Model B — “Correlation-filtered chemistry table branch”
#

This branch focuses on stability and low-noise learning:

  • build a large descriptor table
  • remove constant columns
  • remove highly correlated features (with simple priority rules)

Then train:

  • CatBoost (MultiRMSE objective)
  • XGBoost (one regressor per target)

and blend predictions per target.

This model is often more stable for certain targets and folds.


Why hybrid blending worked better than choosing a single “best” model
#

Neither branch dominated everywhere.

  • Model A was good at solvent similarity
  • Model B was good at robustness under limited folds

So I blended them:

\[ P = w_A \cdot P_A + (1-w_A)\cdot P_B \]

Instead of tuning endlessly, I used a simple “sanity pipeline” to evaluate a small set of candidate weights. This approach produced stable improvements without overfitting.

In my final runs, I used:

  • a lower weight for Model A in the single-solvent task
  • a higher weight for Model A in the mixture task
    because mixture symmetry + solvent vector interpolation mattered more.

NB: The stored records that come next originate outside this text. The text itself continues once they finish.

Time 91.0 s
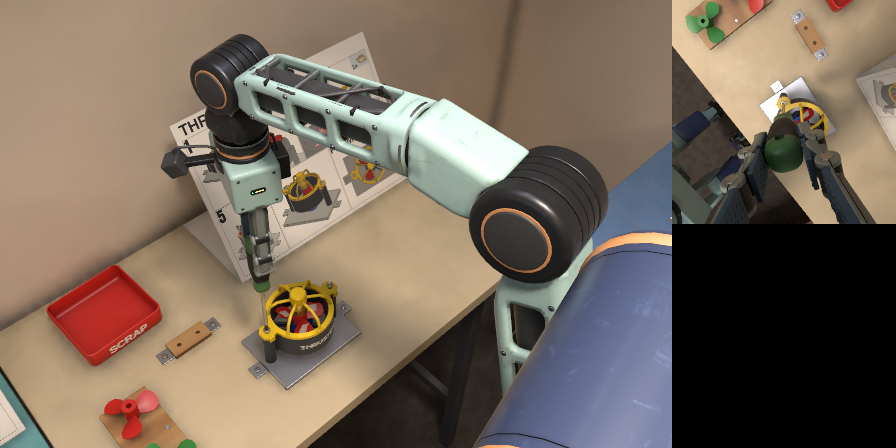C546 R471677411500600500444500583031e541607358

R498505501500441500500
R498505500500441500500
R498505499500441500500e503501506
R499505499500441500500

Experiment diary: what I tried (and what I learned)
#

✅ What improved performance
#

  • enforcing mixture symmetry (swap augmentation)
  • keeping representations compact (SVD / filtering)
  • per-target blending (some targets benefit from different bias–variance tradeoffs)
  • respecting the competition CV design (not optimizing on the wrong split)

❌ What failed (and why it was useful anyway)
#

  • too many descriptors without pruning (especially Mordred)
    → higher variance and unstable folds
  • heavy hyperparameter search
    → “local improvements” that did not survive the real CV protocol
  • using one model for everything
    → different targets respond differently to bias and noise

Engineering constraints: making everything submission-compatible
#

The competition notebook required one strict rule:

the last three cells must match the official template,
and only the model = ... line is allowed to change.

That forced me to treat reproducibility as part of the solution:

  • no hidden dependencies
  • predictable training per fold
  • stable feature construction
  • careful CPU runtime management

I also hit realistic “research engineering” bugs — such as dtype mismatches between Float32 and Float64 in PyTorch — which reminded me that getting the pipeline to run reliably is a scientific contribution on its own.


Final outcome (and why I’m satisfied)
#

My best submission reached:

  • rank ~26 / 227
  • strong mean RMSE under the official evaluation protocol

But what mattered more than the rank was the scientific clarity I gained:

In small-data scientific ML, performance comes from respecting structure:
chemistry representations, symmetry, and honest evaluation.


References
#


Closing note
#

This benchmark was one of the most educational projects I have done recently, because it rewarded scientific thinking more than “bigger models”.

It was a reminder that machine learning, when applied to chemistry, works best when we treat representation, invariance, and evaluation as first-class citizens — not afterthoughts.